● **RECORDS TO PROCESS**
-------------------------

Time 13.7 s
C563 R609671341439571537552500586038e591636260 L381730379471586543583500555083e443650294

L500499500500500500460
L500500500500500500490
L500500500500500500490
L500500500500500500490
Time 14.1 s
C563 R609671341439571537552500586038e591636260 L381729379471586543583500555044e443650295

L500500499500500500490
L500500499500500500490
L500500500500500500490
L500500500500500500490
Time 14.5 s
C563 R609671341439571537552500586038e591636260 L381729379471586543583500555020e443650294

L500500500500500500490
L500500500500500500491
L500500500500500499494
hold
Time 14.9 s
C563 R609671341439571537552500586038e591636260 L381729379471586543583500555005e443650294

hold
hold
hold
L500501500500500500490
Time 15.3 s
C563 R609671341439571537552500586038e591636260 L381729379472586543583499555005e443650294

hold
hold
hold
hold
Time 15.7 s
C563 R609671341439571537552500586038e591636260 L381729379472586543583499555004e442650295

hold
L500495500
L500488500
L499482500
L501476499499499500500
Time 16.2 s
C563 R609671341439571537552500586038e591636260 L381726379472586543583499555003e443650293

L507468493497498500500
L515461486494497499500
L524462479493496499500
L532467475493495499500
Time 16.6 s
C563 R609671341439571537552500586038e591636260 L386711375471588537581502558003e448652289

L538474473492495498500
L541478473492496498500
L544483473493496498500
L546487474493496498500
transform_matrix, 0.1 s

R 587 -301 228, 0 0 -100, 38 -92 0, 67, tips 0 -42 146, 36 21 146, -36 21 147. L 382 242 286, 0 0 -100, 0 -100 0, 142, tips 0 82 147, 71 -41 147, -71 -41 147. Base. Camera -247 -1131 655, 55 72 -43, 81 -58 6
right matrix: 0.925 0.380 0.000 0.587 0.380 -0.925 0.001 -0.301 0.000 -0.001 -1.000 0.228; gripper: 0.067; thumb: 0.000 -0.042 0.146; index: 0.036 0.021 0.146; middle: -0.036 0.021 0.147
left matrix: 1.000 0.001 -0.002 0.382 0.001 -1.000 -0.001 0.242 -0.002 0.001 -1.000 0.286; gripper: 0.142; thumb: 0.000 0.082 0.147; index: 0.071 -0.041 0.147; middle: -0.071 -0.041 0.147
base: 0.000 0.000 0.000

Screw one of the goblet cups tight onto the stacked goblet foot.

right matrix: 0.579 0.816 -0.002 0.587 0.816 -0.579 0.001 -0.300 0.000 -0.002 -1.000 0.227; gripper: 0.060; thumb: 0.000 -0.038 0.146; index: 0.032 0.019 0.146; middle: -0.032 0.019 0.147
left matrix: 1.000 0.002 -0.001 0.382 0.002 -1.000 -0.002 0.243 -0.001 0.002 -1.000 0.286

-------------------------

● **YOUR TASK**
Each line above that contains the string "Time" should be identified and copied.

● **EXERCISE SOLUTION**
Time 13.7 s
Time 14.1 s
Time 14.5 s
Time 14.9 s
Time 15.3 s
Time 15.7 s
Time 16.2 s
Time 16.6 s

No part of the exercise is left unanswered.